Amigos do Fingidor

segunda-feira, 1 de junho de 2009

Depois de tudo
Inácio Oliveira


Depois de tudo fica um pouco, imperecível em forma de memória. A memória carregada de coisas tocadas pelo inesquecível torna-se um deus poderoso. Fiquei a mercê de seus caprichos, até nunca saber ao certo se as coisas que eu lembro hoje aconteceram de verdade.

Depois de tudo a vida ficou surreal. Não lembro o dia em que vim parar aqui, só sei que foi depois de tudo... (faz tempo). Mas às vezes sinto como se tivesse nascido aqui e essas paredes fizessem parte da minha infância. Há uma janela em que é preciso ficar na ponta do pé para poder ver alguma coisa. É assim que eu vejo o mundo, por essa janelinha apertada. Quando faz muito sol, meus olhos ficam embaçados e eu vejo apenas sombras, alguns vultos de homens pequenos correndo pela manhã inteira. Acho que aquilo é uma escola e eu quase posso sentir o cheiro das escolas da minha vida; penso que todas as escolas do mundo têm o mesmo cheiro, aquele cheiro antigo da tia Eulália ensinando matemática. Do outro lado há um canto escuro como se estivesse constantemente anoitecendo, há um poente lento e longo e às vezes dói.
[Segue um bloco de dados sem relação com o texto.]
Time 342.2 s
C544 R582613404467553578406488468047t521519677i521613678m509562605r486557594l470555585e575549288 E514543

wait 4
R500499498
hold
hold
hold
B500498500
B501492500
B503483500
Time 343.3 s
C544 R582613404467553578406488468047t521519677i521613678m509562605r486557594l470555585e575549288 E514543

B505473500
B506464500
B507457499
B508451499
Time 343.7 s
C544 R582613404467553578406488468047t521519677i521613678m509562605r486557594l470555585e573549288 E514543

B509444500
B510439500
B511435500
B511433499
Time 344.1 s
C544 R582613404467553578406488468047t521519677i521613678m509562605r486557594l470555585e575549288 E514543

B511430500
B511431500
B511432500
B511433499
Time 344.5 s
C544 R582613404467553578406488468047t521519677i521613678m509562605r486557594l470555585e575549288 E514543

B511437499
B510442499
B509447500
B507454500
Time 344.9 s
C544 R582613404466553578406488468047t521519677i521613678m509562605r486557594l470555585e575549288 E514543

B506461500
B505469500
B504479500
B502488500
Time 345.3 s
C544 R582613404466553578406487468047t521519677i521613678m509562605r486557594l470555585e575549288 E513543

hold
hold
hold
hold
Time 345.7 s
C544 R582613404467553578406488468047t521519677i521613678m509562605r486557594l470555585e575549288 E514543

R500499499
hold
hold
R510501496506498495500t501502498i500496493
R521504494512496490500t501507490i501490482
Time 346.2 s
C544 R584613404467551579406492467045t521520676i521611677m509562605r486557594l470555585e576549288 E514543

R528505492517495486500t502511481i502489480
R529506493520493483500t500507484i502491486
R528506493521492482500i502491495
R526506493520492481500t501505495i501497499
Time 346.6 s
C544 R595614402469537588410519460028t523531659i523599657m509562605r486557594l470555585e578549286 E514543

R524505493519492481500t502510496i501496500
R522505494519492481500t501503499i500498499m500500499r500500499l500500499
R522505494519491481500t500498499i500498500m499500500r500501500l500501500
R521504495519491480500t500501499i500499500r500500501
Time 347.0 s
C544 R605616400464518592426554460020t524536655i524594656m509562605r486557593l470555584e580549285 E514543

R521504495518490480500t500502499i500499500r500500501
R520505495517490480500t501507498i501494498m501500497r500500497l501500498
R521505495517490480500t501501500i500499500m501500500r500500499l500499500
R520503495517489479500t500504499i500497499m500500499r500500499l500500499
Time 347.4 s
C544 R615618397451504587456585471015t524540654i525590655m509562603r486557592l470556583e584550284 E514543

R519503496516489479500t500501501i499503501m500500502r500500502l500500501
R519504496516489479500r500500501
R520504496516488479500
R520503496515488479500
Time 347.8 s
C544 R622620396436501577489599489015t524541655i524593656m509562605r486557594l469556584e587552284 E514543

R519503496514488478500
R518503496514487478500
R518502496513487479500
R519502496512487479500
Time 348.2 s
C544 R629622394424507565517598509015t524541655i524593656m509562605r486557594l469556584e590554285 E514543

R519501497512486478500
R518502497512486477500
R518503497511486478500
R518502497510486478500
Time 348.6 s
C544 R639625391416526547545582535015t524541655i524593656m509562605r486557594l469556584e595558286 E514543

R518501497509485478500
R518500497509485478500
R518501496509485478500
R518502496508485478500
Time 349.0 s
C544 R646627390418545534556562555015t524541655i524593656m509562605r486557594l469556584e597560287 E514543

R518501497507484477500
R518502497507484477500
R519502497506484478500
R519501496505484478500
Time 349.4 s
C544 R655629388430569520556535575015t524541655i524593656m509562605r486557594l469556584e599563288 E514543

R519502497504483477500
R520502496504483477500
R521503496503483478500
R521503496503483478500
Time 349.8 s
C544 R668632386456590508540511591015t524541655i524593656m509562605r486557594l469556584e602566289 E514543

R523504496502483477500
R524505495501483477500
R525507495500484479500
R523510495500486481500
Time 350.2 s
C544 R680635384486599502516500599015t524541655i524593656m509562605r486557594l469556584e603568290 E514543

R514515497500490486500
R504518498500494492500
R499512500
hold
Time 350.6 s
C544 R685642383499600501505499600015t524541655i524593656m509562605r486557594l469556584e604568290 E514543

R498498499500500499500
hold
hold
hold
Vez em quando Dr. Rossi vem por aqui com sua lanterninha. Aperta minhas pálpebras e foca bem dentro das minhas pupilas, abre minha boca e enfia aquela luz doída dentro da minha garganta. Acho que ele pretende ver minha alma (desconfio que eu não tenha mais alma), em todo caso seria melhor se eles mandassem um padre, pastor, rabino ou coisa parecida. Aí o Dr. Rossi vai embora, parece frustrado como minha ausência de alma.

Outros vêm por aqui. Alguns que vêm, não sei se existem, outros sei que existem, mas nunca vêm (isso é muito louco). Existe o Nildo, o guardião. Ele me olha com um olhar distante. Distante, mas opressor, como se olhasse para mim e visse outra coisa, uma coisa que não gosta de ver.

Duas vezes por dia vem a Lucia. Lucia é a que eu mais gosto, ela me chama pelo nome (ser chamado pelo nome me dá uma emoção danada). Também me traz comida; com o tempo a comida de Lucia foi perdendo o sabor; agora sinto apenas um leve gosto de sal com legumes. E isso é bom, porque eu posso imaginar que estou comendo qualquer coisa. Lucia tem um olhar bondoso que parece piedade, mas não é. É só tristeza mesmo, aquela tristeza que vai humanizando as pessoas até elas se tornarem meigas.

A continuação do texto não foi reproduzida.